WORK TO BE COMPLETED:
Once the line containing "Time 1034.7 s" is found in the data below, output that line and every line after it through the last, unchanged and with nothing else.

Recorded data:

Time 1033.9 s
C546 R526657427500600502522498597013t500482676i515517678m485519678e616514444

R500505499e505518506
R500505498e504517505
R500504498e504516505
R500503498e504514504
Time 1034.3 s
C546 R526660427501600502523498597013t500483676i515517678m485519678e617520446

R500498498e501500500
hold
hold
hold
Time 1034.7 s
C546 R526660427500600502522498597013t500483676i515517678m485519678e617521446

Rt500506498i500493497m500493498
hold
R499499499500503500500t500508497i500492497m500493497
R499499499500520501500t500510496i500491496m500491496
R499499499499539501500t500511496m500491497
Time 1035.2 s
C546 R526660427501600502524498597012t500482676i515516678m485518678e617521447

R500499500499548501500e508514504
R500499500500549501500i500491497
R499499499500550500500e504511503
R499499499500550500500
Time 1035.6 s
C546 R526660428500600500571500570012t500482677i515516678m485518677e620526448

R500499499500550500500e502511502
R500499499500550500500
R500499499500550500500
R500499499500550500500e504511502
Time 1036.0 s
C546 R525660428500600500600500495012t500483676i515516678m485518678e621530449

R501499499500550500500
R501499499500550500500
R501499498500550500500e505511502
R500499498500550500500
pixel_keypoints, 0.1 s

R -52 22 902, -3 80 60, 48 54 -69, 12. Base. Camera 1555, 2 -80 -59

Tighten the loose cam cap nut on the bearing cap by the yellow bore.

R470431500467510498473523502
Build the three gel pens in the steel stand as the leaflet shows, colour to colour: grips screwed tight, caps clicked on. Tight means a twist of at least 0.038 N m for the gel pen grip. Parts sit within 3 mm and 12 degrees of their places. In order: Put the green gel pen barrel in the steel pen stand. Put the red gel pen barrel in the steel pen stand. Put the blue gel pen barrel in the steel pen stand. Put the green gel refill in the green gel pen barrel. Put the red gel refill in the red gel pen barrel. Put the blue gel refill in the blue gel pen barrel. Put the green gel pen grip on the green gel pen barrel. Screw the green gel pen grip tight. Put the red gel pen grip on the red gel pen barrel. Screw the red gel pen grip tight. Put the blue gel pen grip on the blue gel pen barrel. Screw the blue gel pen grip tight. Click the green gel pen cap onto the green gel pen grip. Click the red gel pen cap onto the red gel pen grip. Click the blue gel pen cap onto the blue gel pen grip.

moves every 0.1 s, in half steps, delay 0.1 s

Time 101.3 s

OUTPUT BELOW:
Time 1034.7 s
C546 R526660427500600502522498597013t500483676i515517678m485519678e617521446

Rt500506498i500493497m500493498
hold
R499499499500503500500t500508497i500492497m500493497
R499499499500520501500t500510496i500491496m500491496
R499499499499539501500t500511496m500491497
Time 1035.2 s
C546 R526660427501600502524498597012t500482676i515516678m485518678e617521447

R500499500499548501500e508514504
R500499500500549501500i500491497
R499499499500550500500e504511503
R499499499500550500500
Time 1035.6 s
C546 R526660428500600500571500570012t500482677i515516678m485518677e620526448

R500499499500550500500e502511502
R500499499500550500500
R500499499500550500500
R500499499500550500500e504511502
Time 1036.0 s
C546 R525660428500600500600500495012t500483676i515516678m485518678e621530449

R501499499500550500500
R501499499500550500500
R501499498500550500500e505511502
R500499498500550500500
pixel_keypoints, 0.1 s

R -52 22 902, -3 80 60, 48 54 -69, 12. Base. Camera 1555, 2 -80 -59

Tighten the loose cam cap nut on the bearing cap by the yellow bore.

R470431500467510498473523502
Build the three gel pens in the steel stand as the leaflet shows, colour to colour: grips screwed tight, caps clicked on. Tight means a twist of at least 0.038 N m for the gel pen grip. Parts sit within 3 mm and 12 degrees of their places. In order: Put the green gel pen barrel in the steel pen stand. Put the red gel pen barrel in the steel pen stand. Put the blue gel pen barrel in the steel pen stand. Put the green gel refill in the green gel pen barrel. Put the red gel refill in the red gel pen barrel. Put the blue gel refill in the blue gel pen barrel. Put the green gel pen grip on the green gel pen barrel. Screw the green gel pen grip tight. Put the red gel pen grip on the red gel pen barrel. Screw the red gel pen grip tight. Put the blue gel pen grip on the blue gel pen barrel. Screw the blue gel pen grip tight. Click the green gel pen cap onto the green gel pen grip. Click the red gel pen cap onto the red gel pen grip. Click the blue gel pen cap onto the blue gel pen grip.

moves every 0.1 s, in half steps, delay 0.1 s

Time 101.3 s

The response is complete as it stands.